The Fort Bragg Cartel is about the idea of blowback: that our government’s and soldiers actions overseas end up having consequences back home. The violence given, the violence experienced, the drugs taken to deal with those experiences, and the drugs harvested and sold, the lack of any real justification for any of it, all affect our soldiers’ mental and spiritual lives, and the lives of those around them.
The implications are horrifying. Families of these soldiers are destroyed. Communities around Fort Bragg (and, one assumes, other bases) suffer the influx of drugs and the crime that comes with it. Any local authorities around military bases like Fort Bragg are sympathetic if not outright friendly with these Special Forces. Any crimes committed—up to and including rape and murder—only get a handshake and “Thank you for your service.”

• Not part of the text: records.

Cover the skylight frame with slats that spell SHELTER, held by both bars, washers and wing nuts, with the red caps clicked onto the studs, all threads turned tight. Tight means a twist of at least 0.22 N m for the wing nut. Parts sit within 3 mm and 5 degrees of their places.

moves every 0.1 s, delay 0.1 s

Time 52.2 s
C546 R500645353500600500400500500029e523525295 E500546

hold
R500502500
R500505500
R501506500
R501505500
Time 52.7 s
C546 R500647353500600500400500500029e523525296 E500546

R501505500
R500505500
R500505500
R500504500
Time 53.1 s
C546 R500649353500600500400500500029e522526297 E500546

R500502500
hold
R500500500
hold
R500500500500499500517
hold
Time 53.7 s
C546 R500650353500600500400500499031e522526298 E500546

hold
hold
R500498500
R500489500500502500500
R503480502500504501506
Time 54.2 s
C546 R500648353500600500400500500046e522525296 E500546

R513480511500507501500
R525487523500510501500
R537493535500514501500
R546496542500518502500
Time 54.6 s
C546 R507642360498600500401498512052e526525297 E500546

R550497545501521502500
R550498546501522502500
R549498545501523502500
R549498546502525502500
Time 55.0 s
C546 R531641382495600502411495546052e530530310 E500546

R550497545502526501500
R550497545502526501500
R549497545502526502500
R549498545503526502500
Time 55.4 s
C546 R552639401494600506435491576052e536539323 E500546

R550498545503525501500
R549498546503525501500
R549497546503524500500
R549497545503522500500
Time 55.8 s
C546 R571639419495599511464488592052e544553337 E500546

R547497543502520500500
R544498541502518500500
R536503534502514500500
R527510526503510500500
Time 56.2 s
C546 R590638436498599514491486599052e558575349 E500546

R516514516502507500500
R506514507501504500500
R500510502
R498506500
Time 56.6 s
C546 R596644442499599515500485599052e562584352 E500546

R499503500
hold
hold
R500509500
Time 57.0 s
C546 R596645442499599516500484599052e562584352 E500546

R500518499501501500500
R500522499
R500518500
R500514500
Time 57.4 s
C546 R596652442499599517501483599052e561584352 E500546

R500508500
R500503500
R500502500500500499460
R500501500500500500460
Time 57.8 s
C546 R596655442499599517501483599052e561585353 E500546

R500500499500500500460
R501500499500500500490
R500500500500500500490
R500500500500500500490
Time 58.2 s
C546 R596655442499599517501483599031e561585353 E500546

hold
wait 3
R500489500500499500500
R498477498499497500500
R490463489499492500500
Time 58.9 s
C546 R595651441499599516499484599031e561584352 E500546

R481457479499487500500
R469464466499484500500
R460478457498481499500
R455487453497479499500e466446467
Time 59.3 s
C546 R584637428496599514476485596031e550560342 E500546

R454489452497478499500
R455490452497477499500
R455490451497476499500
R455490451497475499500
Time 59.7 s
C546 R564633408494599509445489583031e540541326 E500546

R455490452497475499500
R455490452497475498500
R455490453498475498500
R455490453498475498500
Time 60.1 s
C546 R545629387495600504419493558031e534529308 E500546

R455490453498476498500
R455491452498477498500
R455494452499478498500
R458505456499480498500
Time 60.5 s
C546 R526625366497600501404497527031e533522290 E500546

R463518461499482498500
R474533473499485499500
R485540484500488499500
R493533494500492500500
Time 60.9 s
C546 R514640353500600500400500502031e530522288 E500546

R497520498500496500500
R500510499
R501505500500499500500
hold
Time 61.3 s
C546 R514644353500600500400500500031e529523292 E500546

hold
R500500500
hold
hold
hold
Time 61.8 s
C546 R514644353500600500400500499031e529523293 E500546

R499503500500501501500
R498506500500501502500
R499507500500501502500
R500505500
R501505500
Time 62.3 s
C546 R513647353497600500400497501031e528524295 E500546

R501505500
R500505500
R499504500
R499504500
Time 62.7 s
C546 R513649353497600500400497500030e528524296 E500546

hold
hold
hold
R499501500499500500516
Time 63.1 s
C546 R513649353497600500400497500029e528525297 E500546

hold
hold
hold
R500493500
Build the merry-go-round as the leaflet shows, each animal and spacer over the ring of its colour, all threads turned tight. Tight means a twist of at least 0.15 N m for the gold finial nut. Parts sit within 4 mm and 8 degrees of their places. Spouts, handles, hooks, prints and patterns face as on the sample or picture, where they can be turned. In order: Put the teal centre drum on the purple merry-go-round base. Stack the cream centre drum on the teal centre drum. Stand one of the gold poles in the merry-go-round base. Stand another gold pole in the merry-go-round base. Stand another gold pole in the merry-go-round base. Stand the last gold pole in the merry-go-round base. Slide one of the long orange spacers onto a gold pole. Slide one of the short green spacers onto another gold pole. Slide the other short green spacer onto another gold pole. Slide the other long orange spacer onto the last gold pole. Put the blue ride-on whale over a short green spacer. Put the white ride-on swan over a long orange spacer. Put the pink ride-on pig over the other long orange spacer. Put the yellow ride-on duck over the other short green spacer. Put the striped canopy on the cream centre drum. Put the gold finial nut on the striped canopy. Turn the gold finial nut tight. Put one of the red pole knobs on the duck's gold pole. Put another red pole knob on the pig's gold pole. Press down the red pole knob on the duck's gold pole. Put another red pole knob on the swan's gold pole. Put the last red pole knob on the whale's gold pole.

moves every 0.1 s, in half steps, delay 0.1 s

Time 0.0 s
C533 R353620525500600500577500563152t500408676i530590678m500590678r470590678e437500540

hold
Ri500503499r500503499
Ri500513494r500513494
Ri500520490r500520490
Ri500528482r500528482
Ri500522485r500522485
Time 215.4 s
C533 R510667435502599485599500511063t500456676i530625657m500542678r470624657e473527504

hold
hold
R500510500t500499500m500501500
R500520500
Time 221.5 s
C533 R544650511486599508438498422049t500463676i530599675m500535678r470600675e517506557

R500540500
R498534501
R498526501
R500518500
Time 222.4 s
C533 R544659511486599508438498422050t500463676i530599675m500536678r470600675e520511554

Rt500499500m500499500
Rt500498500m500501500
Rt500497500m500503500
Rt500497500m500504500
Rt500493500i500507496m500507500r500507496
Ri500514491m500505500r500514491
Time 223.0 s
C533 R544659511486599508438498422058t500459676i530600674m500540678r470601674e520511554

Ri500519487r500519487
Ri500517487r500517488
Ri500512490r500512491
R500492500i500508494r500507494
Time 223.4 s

The military leadership knows what’s going on, and covers it up, which amounts to permission. Whether our elected politicians know, or care, may not matter. Special Forces do their job. That is, people they’re told to kill, are killed. As are some other people they’re not told to kill. I wonder if it’ll take some disaster committed by coked-up elite soldiers for any change to happen. In the meantime, if some soldiers die, there are always more eager young men willing to learn how to become killers.